#099: Gastrointestinal Irritants
Mushrooms produce a wide variety of compounds, most of which have not been studied. Many of these cause irritation to the gastrointestinal tract. Because this group of toxins is so varied, I doubt that scientists will ever bother to catalog all the compounds involved. As a result, most mushroom toxins will likely remain unclassified and lumped into the “gastrointestinal irritants”
Gastrointestinal (GI) irritants cause diarrhea, vomiting, cramps, and/or nausea. In severe cases, most commonly with Chlorophyllum molybdites, blood may be present in the excrement and vomitus. These symptoms usually begin between 20 minutes and 4 hours after ingestion. If symptoms do not appear for longer than 6 hours, you should seek emergency care because you likely consumed a toxin that can damage your liver and/or kidneys (such as an amatoxin). If you do seek emergency care, bring a sample of the mushroom for identification. Treatment of poisoning with GI irritant toxins focuses on alleviation of symptoms. Diarrhea and vomiting may cause dehydration, which can be easily treated. Death from GI irritants is uncommon, but may happen if dehydration is left untreated or if large amounts of the mushrooms are eaten (especially by children). GI irritation will clear up without further treatment in 3 to 4 hours with complete recovery by the next day.
GI irritants are confusing to study because not everyone reacts in the same way and to the same extent. Many symptoms are caused by personal sensitivities to common mushroom compounds, while others are caused by toxins that are designed to irritate the GI tract. Because of variations in personal sensitivities, it is advised that you only eat a small amount the first time you try a new, edible mushroom.
Symptoms also vary based on how thoroughly the mushroom has been cooked and on how young or old the mushroom is. For example, some people lack the enzyme trehalase and therefore cannot break down the carbohydrate trehalose, which is found in fungal cell walls.
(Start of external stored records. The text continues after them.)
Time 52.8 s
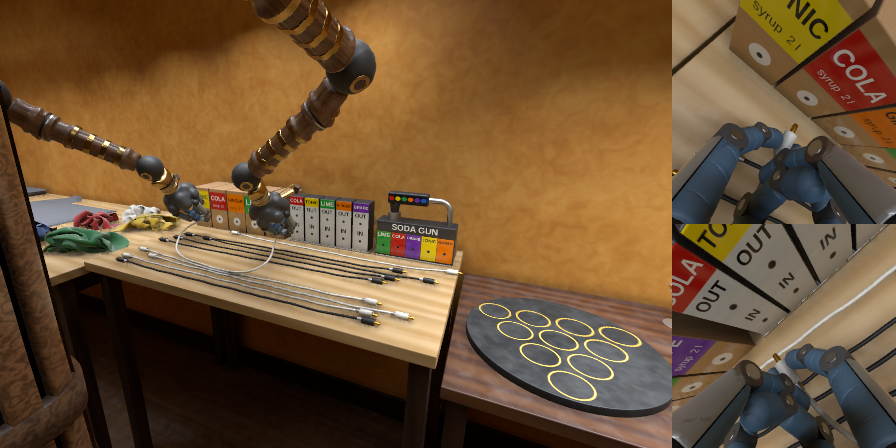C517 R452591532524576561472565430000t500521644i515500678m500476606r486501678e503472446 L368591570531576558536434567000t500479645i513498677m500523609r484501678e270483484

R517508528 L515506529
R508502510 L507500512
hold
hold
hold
Young Agaricus bisporus (White Button, Portabello, etc.) mushrooms contain a lot of trehalose, and can cause diarrhea in susceptible people if the mushrooms are not cooked enough.
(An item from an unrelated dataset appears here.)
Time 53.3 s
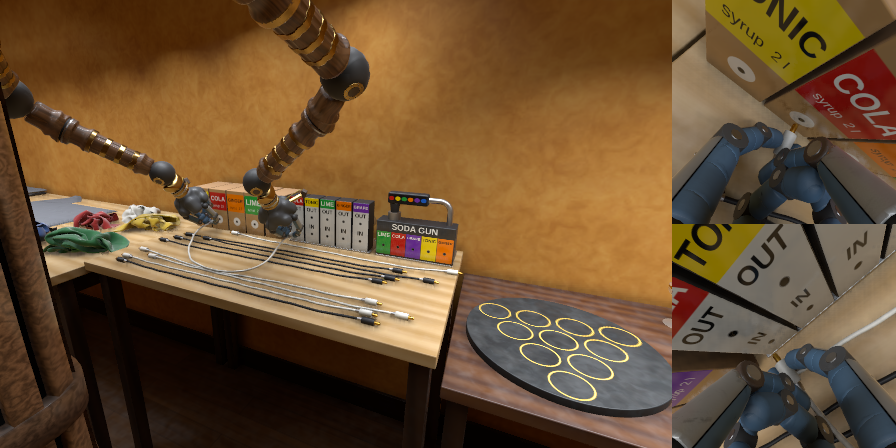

GI irritant toxins act in a few different ways. Some act on the lining of the gut (such as phenolic compounds in some Agaricus species), while others work on peripheral nerves in the GI tract, and others are carried by the bloodstream to nerve centers controlling GI function (such as terpines in Omphalotus species). Each of these mechanisms results in diarrhea and vomiting, which discourages animals from eating the mushrooms again. Many mushrooms, such as Chlorophyllum molybdites, likely contain multiple types of GI irritants.